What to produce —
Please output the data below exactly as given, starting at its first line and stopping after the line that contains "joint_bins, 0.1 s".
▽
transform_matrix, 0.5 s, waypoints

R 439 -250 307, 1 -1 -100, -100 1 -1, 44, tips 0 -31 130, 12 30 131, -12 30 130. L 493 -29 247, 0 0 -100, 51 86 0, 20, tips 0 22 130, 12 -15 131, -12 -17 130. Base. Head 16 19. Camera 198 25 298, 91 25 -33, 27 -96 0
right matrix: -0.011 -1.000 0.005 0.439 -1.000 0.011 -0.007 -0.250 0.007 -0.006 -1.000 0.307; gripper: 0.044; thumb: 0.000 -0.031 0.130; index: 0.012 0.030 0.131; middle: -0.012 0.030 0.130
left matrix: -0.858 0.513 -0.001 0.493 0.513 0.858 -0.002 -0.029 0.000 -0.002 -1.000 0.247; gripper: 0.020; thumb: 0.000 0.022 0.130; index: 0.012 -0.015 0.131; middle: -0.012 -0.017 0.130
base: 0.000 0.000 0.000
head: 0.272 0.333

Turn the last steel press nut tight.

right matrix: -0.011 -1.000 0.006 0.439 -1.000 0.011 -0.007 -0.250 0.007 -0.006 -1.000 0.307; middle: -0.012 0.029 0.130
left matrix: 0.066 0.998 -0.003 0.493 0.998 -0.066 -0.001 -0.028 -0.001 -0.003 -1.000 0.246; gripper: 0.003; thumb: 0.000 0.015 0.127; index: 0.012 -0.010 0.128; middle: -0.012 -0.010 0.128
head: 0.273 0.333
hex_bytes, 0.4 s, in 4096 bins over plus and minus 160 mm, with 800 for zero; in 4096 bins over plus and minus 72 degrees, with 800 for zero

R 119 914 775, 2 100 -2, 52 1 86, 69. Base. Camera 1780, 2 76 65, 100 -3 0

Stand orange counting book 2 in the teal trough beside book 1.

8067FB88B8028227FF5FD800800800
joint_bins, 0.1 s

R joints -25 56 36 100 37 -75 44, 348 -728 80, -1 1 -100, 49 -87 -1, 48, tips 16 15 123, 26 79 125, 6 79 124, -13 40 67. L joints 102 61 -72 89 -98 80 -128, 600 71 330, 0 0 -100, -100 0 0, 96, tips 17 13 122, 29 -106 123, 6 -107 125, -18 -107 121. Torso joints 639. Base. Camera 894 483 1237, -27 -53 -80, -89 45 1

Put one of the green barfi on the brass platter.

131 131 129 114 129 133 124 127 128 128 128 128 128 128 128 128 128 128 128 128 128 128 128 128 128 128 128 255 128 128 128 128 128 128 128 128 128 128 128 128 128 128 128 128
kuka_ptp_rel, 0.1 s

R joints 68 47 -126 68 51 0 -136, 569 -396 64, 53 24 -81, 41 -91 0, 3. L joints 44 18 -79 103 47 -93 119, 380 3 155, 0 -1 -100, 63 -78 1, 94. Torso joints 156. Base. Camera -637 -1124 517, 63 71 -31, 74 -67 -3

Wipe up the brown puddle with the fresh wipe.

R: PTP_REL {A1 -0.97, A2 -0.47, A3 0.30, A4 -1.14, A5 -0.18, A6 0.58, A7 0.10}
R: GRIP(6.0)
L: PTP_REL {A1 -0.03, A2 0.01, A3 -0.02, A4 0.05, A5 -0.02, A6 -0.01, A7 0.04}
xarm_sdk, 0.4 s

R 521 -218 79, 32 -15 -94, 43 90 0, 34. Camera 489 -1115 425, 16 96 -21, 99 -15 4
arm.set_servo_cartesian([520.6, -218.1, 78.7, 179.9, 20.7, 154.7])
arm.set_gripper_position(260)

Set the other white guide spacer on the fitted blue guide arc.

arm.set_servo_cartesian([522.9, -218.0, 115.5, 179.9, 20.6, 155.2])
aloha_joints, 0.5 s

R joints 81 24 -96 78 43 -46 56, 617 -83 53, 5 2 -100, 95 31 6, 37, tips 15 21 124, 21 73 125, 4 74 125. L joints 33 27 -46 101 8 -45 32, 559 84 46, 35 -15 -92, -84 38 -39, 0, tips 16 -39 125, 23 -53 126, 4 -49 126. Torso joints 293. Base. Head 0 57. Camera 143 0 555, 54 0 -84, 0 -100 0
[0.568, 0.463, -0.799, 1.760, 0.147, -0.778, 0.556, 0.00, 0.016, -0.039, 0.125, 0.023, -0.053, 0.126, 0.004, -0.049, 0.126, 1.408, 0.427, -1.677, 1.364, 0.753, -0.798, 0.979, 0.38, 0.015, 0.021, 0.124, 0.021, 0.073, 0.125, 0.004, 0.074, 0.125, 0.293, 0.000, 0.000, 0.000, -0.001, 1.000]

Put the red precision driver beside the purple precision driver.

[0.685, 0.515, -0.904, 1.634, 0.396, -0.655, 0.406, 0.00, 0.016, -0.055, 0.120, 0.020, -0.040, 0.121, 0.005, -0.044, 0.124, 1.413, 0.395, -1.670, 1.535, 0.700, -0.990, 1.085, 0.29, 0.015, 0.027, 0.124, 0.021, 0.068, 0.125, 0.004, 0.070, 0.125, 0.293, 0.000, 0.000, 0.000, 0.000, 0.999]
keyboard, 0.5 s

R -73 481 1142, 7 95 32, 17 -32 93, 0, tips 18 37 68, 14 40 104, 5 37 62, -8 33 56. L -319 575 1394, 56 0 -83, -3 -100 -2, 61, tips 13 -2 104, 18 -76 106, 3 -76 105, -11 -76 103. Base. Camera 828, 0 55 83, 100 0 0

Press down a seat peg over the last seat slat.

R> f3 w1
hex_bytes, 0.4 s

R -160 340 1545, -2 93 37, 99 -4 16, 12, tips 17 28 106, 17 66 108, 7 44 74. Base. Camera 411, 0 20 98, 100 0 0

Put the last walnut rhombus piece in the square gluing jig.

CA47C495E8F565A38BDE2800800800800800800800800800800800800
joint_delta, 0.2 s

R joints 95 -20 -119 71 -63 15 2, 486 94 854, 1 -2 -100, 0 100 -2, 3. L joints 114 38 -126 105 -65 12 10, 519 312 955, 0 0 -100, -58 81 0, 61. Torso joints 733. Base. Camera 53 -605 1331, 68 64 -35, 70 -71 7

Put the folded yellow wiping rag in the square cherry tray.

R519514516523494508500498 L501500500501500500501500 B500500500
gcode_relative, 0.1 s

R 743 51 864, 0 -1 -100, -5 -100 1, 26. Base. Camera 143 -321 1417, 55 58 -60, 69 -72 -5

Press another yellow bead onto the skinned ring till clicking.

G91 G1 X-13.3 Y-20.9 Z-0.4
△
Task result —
transform_matrix, 0.5 s, waypoints

R 439 -250 307, 1 -1 -100, -100 1 -1, 44, tips 0 -31 130, 12 30 131, -12 30 130. L 493 -29 247, 0 0 -100, 51 86 0, 20, tips 0 22 130, 12 -15 131, -12 -17 130. Base. Head 16 19. Camera 198 25 298, 91 25 -33, 27 -96 0
right matrix: -0.011 -1.000 0.005 0.439 -1.000 0.011 -0.007 -0.250 0.007 -0.006 -1.000 0.307; gripper: 0.044; thumb: 0.000 -0.031 0.130; index: 0.012 0.030 0.131; middle: -0.012 0.030 0.130
left matrix: -0.858 0.513 -0.001 0.493 0.513 0.858 -0.002 -0.029 0.000 -0.002 -1.000 0.247; gripper: 0.020; thumb: 0.000 0.022 0.130; index: 0.012 -0.015 0.131; middle: -0.012 -0.017 0.130
base: 0.000 0.000 0.000
head: 0.272 0.333

Turn the last steel press nut tight.

right matrix: -0.011 -1.000 0.006 0.439 -1.000 0.011 -0.007 -0.250 0.007 -0.006 -1.000 0.307; middle: -0.012 0.029 0.130
left matrix: 0.066 0.998 -0.003 0.493 0.998 -0.066 -0.001 -0.028 -0.001 -0.003 -1.000 0.246; gripper: 0.003; thumb: 0.000 0.015 0.127; index: 0.012 -0.010 0.128; middle: -0.012 -0.010 0.128
head: 0.273 0.333
hex_bytes, 0.4 s, in 4096 bins over plus and minus 160 mm, with 800 for zero; in 4096 bins over plus and minus 72 degrees, with 800 for zero

R 119 914 775, 2 100 -2, 52 1 86, 69. Base. Camera 1780, 2 76 65, 100 -3 0

Stand orange counting book 2 in the teal trough beside book 1.

8067FB88B8028227FF5FD800800800
joint_bins, 0.1 s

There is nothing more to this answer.